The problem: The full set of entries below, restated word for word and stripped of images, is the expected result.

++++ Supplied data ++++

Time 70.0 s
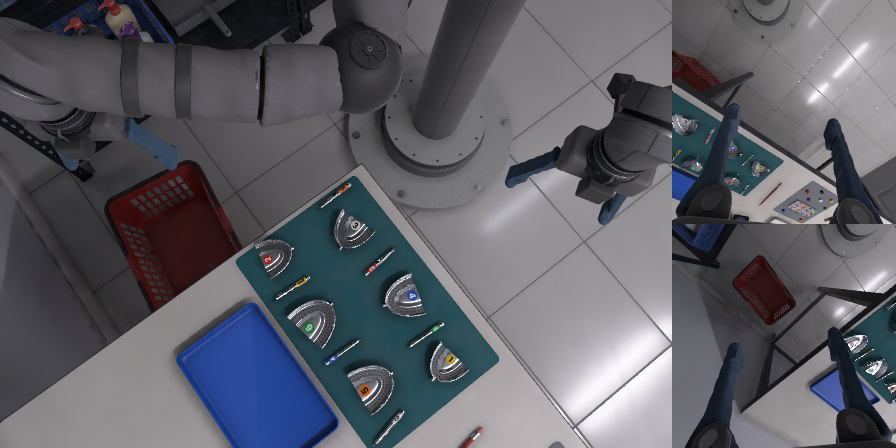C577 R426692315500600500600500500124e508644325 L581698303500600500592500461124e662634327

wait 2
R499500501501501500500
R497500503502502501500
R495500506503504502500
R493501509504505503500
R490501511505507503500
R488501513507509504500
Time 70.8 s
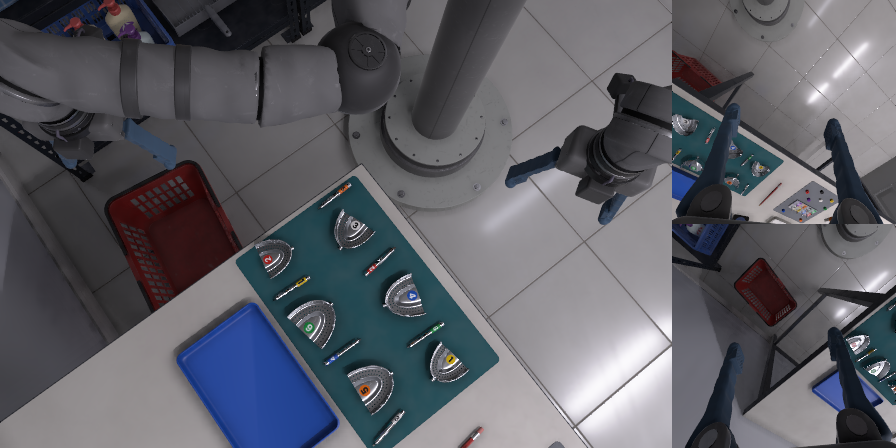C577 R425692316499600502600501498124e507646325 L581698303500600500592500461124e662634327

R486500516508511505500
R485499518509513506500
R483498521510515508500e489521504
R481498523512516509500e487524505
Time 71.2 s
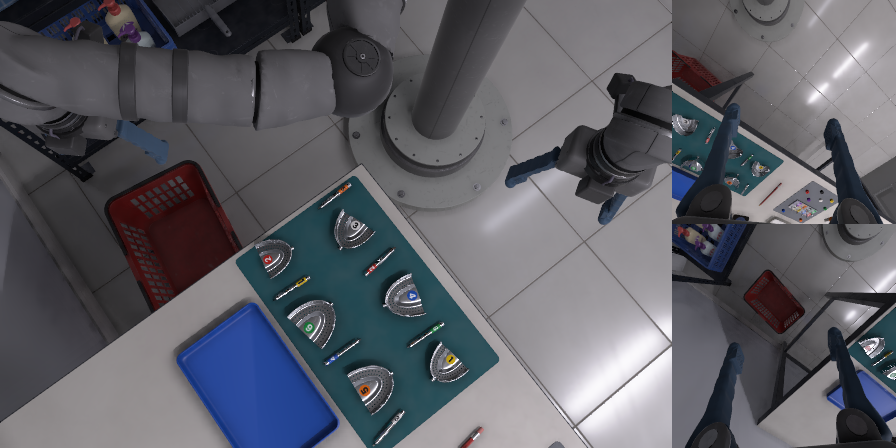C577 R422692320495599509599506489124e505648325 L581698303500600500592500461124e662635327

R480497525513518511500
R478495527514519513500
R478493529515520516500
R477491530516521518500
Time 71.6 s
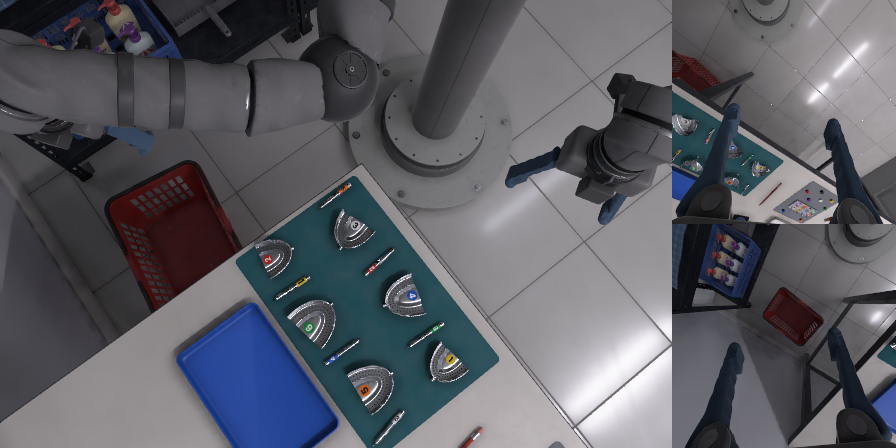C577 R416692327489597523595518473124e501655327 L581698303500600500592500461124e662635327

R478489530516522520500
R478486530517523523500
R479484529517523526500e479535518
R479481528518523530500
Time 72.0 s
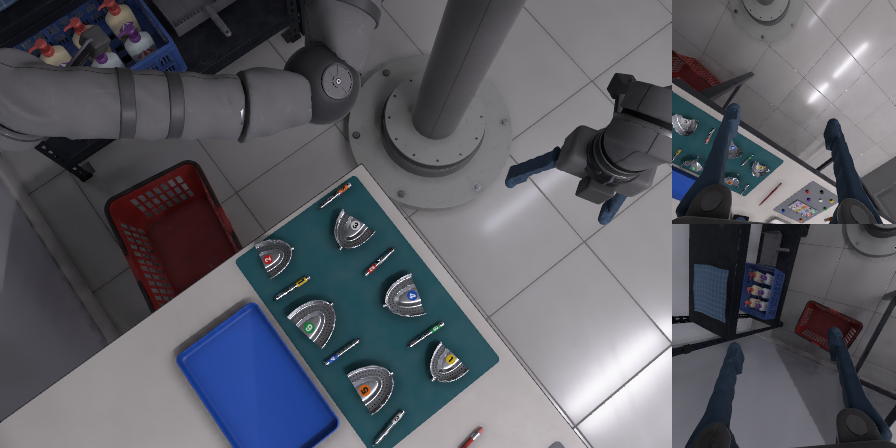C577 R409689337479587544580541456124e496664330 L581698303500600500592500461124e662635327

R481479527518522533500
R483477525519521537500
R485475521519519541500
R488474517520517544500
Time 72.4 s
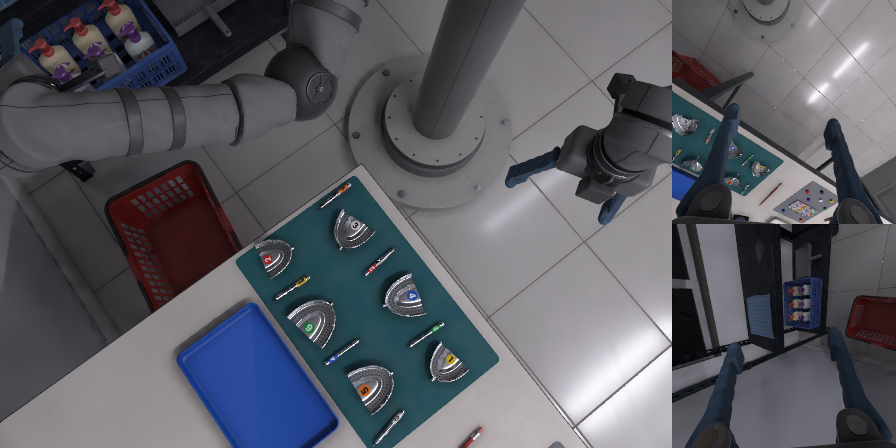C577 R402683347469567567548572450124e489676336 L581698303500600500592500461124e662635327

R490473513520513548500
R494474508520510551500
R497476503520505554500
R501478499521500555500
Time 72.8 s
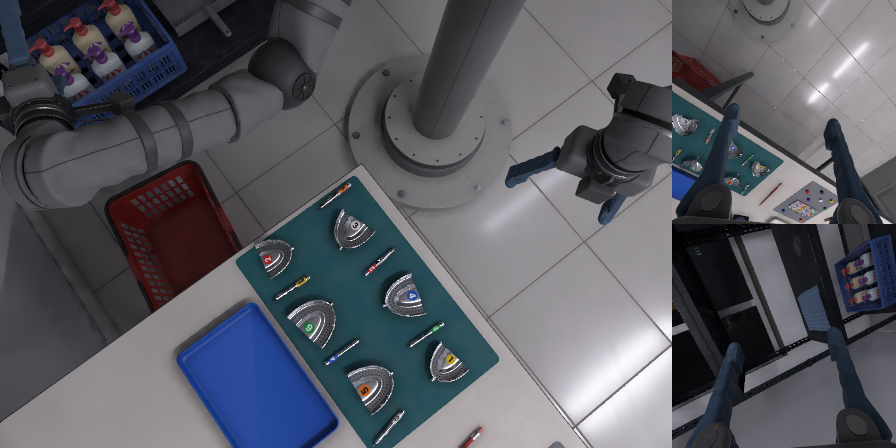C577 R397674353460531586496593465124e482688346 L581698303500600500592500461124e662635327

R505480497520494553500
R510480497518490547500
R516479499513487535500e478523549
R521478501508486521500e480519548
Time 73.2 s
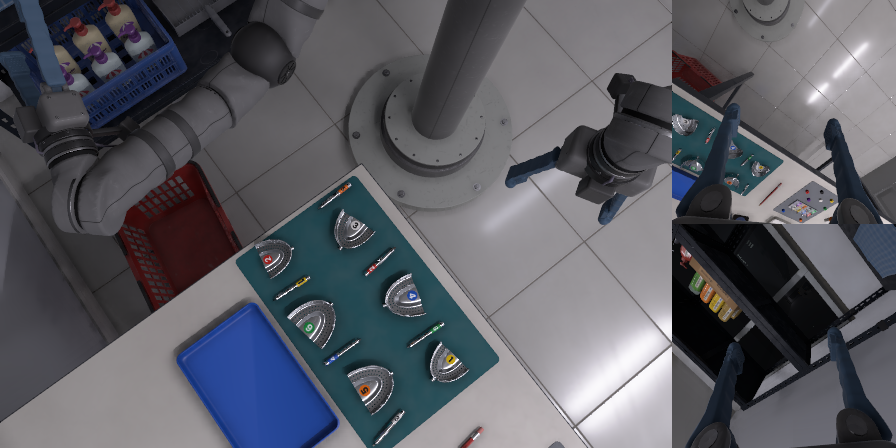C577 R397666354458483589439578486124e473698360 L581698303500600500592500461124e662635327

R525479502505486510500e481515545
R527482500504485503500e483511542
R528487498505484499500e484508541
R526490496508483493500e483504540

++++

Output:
Time 70.0 s
C577 R426692315500600500600500500124e508644325 L581698303500600500592500461124e662634327

wait 2
R499500501501501500500
R497500503502502501500
R495500506503504502500
R493501509504505503500
R490501511505507503500
R488501513507509504500
Time 70.8 s
C577 R425692316499600502600501498124e507646325 L581698303500600500592500461124e662634327

R486500516508511505500
R485499518509513506500
R483498521510515508500e489521504
R481498523512516509500e487524505
Time 71.2 s
C577 R422692320495599509599506489124e505648325 L581698303500600500592500461124e662635327

R480497525513518511500
R478495527514519513500
R478493529515520516500
R477491530516521518500
Time 71.6 s
C577 R416692327489597523595518473124e501655327 L581698303500600500592500461124e662635327

R478489530516522520500
R478486530517523523500
R479484529517523526500e479535518
R479481528518523530500
Time 72.0 s
C577 R409689337479587544580541456124e496664330 L581698303500600500592500461124e662635327

R481479527518522533500
R483477525519521537500
R485475521519519541500
R488474517520517544500
Time 72.4 s
C577 R402683347469567567548572450124e489676336 L581698303500600500592500461124e662635327

R490473513520513548500
R494474508520510551500
R497476503520505554500
R501478499521500555500
Time 72.8 s
C577 R397674353460531586496593465124e482688346 L581698303500600500592500461124e662635327

R505480497520494553500
R510480497518490547500
R516479499513487535500e478523549
R521478501508486521500e480519548
Time 73.2 s
C577 R397666354458483589439578486124e473698360 L581698303500600500592500461124e662635327

R525479502505486510500e481515545
R527482500504485503500e483511542
R528487498505484499500e484508541
R526490496508483493500e483504540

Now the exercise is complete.